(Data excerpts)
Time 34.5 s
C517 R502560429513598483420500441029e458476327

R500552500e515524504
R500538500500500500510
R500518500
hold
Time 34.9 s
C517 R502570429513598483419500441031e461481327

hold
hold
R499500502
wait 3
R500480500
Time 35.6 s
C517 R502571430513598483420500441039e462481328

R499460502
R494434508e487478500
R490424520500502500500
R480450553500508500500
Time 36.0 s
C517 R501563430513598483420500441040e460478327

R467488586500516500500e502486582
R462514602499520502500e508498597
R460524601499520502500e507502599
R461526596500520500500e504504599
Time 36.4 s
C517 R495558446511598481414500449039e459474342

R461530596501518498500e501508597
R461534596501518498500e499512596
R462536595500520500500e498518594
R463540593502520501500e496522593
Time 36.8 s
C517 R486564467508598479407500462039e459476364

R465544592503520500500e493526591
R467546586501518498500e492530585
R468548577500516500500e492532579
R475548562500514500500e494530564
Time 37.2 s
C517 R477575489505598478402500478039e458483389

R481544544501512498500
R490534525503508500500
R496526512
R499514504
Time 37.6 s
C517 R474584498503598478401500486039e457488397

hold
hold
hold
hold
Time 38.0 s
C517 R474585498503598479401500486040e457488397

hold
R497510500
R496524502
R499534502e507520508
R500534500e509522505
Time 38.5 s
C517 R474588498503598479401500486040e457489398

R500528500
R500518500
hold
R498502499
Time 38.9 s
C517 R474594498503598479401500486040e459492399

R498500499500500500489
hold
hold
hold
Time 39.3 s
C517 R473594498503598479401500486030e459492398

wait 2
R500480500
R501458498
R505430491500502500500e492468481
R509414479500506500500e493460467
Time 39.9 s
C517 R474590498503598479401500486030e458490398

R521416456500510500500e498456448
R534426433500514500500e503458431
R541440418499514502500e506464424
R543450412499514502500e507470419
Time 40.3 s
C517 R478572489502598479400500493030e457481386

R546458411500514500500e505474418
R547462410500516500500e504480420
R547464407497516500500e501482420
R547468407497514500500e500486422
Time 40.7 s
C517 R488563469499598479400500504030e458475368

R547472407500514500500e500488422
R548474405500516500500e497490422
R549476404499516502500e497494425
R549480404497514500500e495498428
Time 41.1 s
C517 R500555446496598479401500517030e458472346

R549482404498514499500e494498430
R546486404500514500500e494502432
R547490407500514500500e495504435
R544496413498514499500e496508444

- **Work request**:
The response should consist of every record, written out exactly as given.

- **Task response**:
Time 34.5 s
C517 R502560429513598483420500441029e458476327

R500552500e515524504
R500538500500500500510
R500518500
hold
Time 34.9 s
C517 R502570429513598483419500441031e461481327

hold
hold
R499500502
wait 3
R500480500
Time 35.6 s
C517 R502571430513598483420500441039e462481328

R499460502
R494434508e487478500
R490424520500502500500
R480450553500508500500
Time 36.0 s
C517 R501563430513598483420500441040e460478327

R467488586500516500500e502486582
R462514602499520502500e508498597
R460524601499520502500e507502599
R461526596500520500500e504504599
Time 36.4 s
C517 R495558446511598481414500449039e459474342

R461530596501518498500e501508597
R461534596501518498500e499512596
R462536595500520500500e498518594
R463540593502520501500e496522593
Time 36.8 s
C517 R486564467508598479407500462039e459476364

R465544592503520500500e493526591
R467546586501518498500e492530585
R468548577500516500500e492532579
R475548562500514500500e494530564
Time 37.2 s
C517 R477575489505598478402500478039e458483389

R481544544501512498500
R490534525503508500500
R496526512
R499514504
Time 37.6 s
C517 R474584498503598478401500486039e457488397

hold
hold
hold
hold
Time 38.0 s
C517 R474585498503598479401500486040e457488397

hold
R497510500
R496524502
R499534502e507520508
R500534500e509522505
Time 38.5 s
C517 R474588498503598479401500486040e457489398

R500528500
R500518500
hold
R498502499
Time 38.9 s
C517 R474594498503598479401500486040e459492399

R498500499500500500489
hold
hold
hold
Time 39.3 s
C517 R473594498503598479401500486030e459492398

wait 2
R500480500
R501458498
R505430491500502500500e492468481
R509414479500506500500e493460467
Time 39.9 s
C517 R474590498503598479401500486030e458490398

R521416456500510500500e498456448
R534426433500514500500e503458431
R541440418499514502500e506464424
R543450412499514502500e507470419
Time 40.3 s
C517 R478572489502598479400500493030e457481386

R546458411500514500500e505474418
R547462410500516500500e504480420
R547464407497516500500e501482420
R547468407497514500500e500486422
Time 40.7 s
C517 R488563469499598479400500504030e458475368

R547472407500514500500e500488422
R548474405500516500500e497490422
R549476404499516502500e497494425
R549480404497514500500e495498428
Time 41.1 s
C517 R500555446496598479401500517030e458472346

R549482404498514499500e494498430
R546486404500514500500e494502432
R547490407500514500500e495504435
R544496413498514499500e496508444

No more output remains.